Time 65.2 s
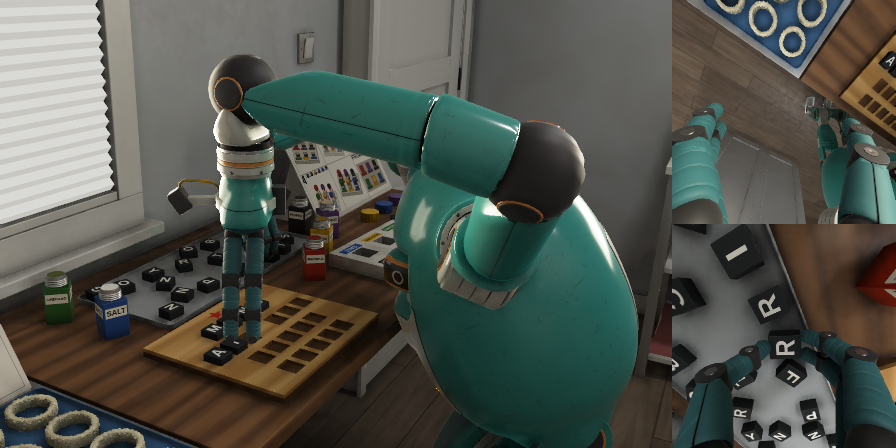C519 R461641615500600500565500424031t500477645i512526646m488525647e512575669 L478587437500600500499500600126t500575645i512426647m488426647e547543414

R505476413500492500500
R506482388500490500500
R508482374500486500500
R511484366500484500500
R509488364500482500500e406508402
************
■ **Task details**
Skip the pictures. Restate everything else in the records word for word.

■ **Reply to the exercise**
Time 65.2 s
C519 R461641615500600500565500424031t500477645i512526646m488525647e512575669 L478587437500600500499500600126t500575645i512426647m488426647e547543414

R505476413500492500500
R506482388500490500500
R508482374500486500500
R511484366500484500500
R509488364500482500500e406508402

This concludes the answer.